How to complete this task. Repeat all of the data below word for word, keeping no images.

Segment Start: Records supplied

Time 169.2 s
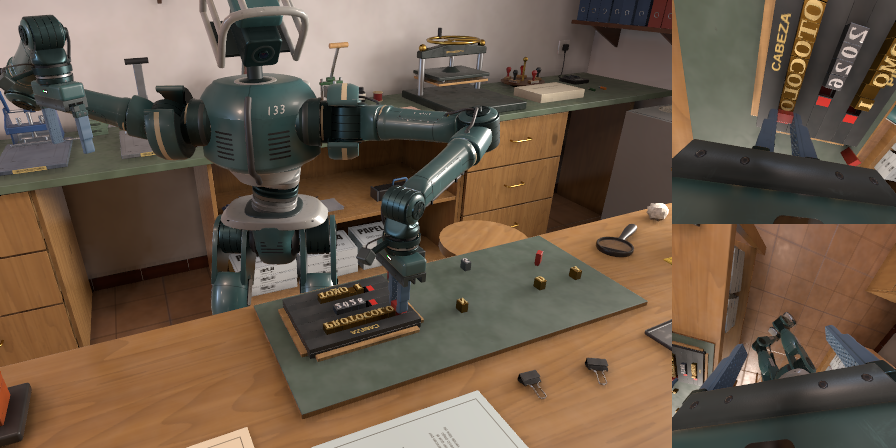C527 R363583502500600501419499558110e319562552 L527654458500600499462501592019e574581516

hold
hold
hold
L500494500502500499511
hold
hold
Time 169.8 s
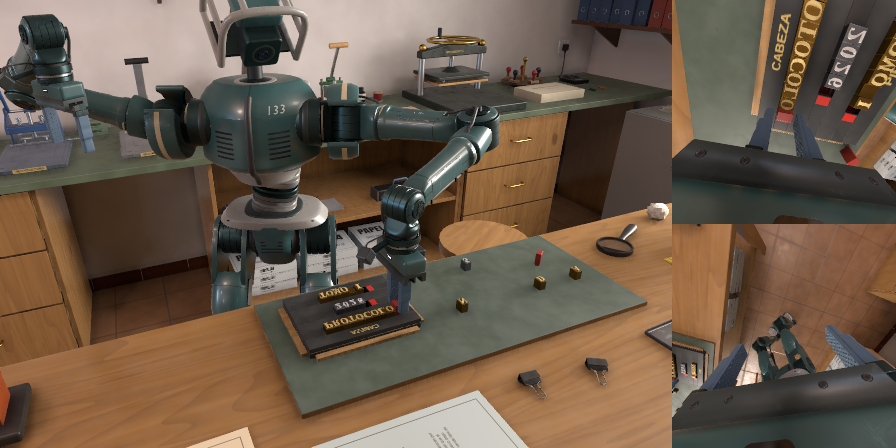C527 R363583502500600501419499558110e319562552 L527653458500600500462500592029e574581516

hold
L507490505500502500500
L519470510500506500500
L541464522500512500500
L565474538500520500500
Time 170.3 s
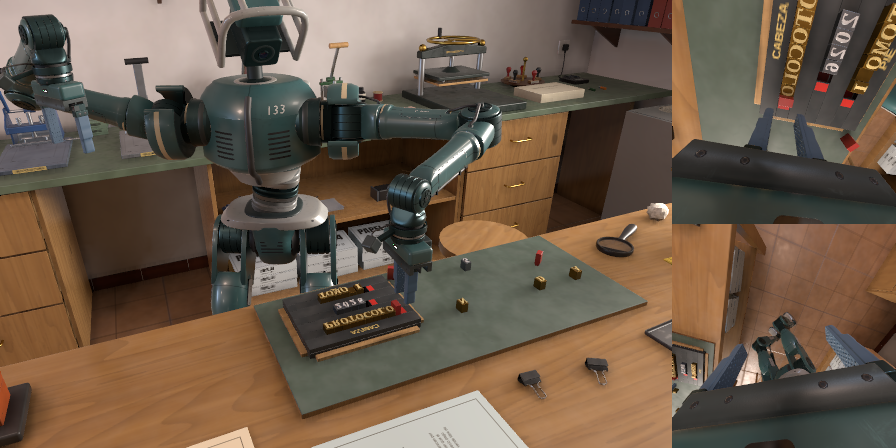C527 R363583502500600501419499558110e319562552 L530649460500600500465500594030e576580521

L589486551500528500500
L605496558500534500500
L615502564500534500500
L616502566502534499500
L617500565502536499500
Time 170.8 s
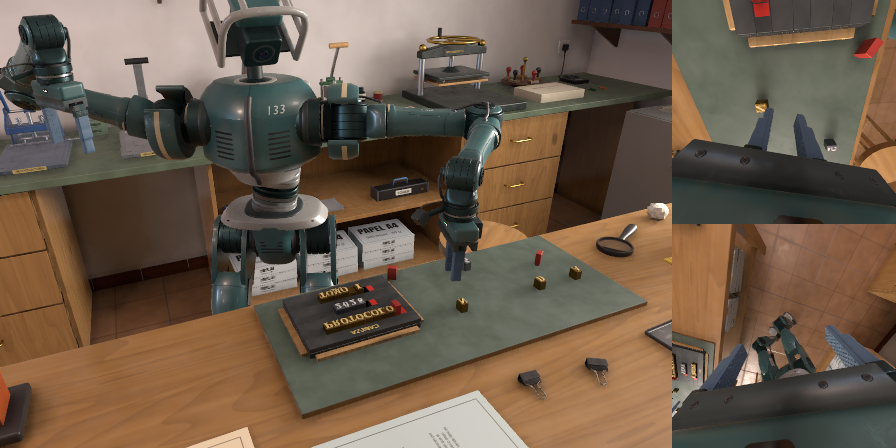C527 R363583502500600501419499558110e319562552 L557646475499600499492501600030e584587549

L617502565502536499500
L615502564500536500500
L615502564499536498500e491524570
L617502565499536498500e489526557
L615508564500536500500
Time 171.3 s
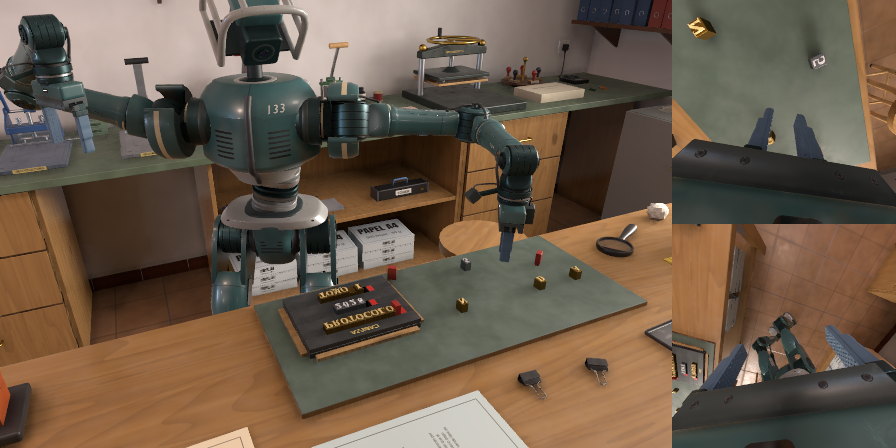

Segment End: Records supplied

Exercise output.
Time 169.2 s
C527 R363583502500600501419499558110e319562552 L527654458500600499462501592019e574581516

hold
hold
hold
L500494500502500499511
hold
hold
Time 169.8 s
C527 R363583502500600501419499558110e319562552 L527653458500600500462500592029e574581516

hold
L507490505500502500500
L519470510500506500500
L541464522500512500500
L565474538500520500500
Time 170.3 s
C527 R363583502500600501419499558110e319562552 L530649460500600500465500594030e576580521

L589486551500528500500
L605496558500534500500
L615502564500534500500
L616502566502534499500
L617500565502536499500
Time 170.8 s
C527 R363583502500600501419499558110e319562552 L557646475499600499492501600030e584587549

L617502565502536499500
L615502564500536500500
L615502564499536498500e491524570
L617502565499536498500e489526557
L615508564500536500500
Time 171.3 s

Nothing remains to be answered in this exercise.